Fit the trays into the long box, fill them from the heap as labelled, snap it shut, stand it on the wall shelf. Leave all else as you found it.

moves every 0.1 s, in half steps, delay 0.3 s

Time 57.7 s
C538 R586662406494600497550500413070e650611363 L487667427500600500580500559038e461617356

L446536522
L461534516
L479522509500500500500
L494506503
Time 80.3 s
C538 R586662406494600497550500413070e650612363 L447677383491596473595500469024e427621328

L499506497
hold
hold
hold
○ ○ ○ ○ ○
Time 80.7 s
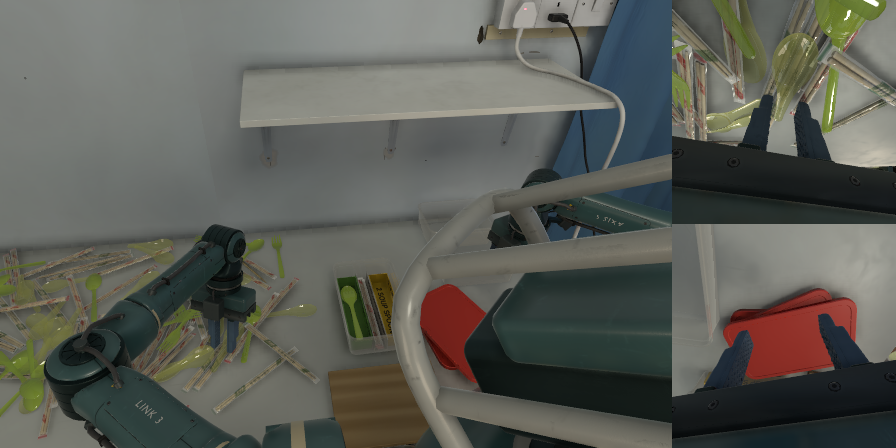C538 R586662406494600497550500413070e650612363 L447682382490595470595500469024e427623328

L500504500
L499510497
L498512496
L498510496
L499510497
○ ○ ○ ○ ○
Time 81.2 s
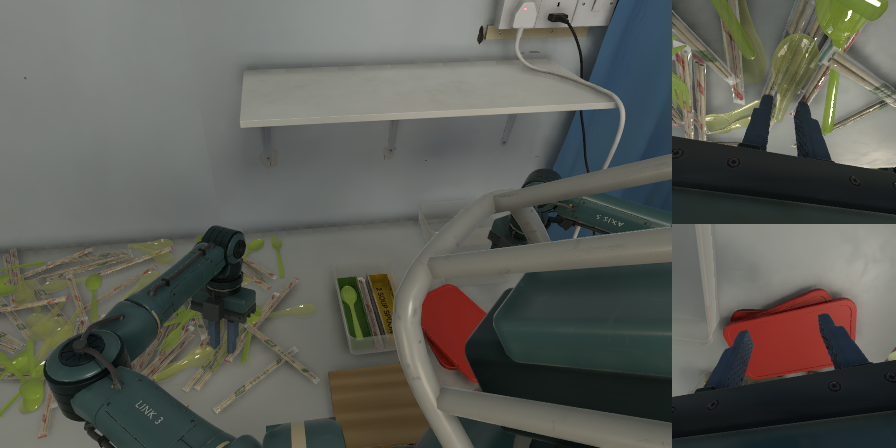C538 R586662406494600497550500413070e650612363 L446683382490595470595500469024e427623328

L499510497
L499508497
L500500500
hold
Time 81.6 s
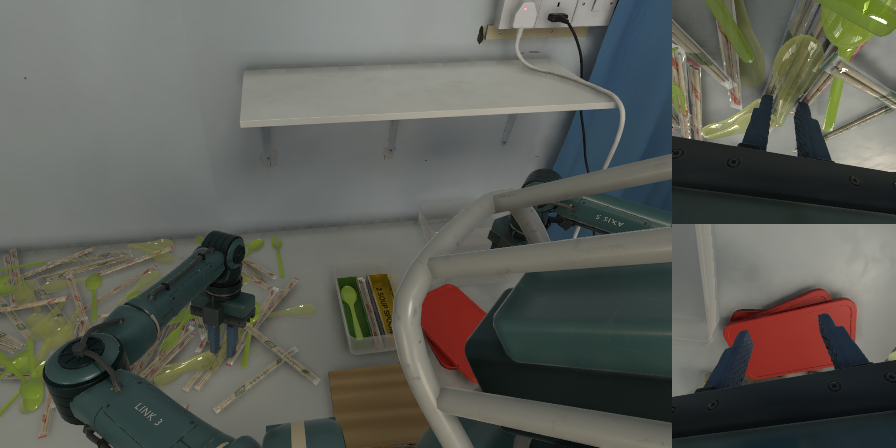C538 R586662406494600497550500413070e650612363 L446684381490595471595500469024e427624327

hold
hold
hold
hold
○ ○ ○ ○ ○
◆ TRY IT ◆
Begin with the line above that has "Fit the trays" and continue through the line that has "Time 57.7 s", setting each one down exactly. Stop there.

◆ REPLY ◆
Fit the trays into the long box, fill them from the heap as labelled, snap it shut, stand it on the wall shelf. Leave all else as you found it.

moves every 0.1 s, in half steps, delay 0.3 s

Time 57.7 s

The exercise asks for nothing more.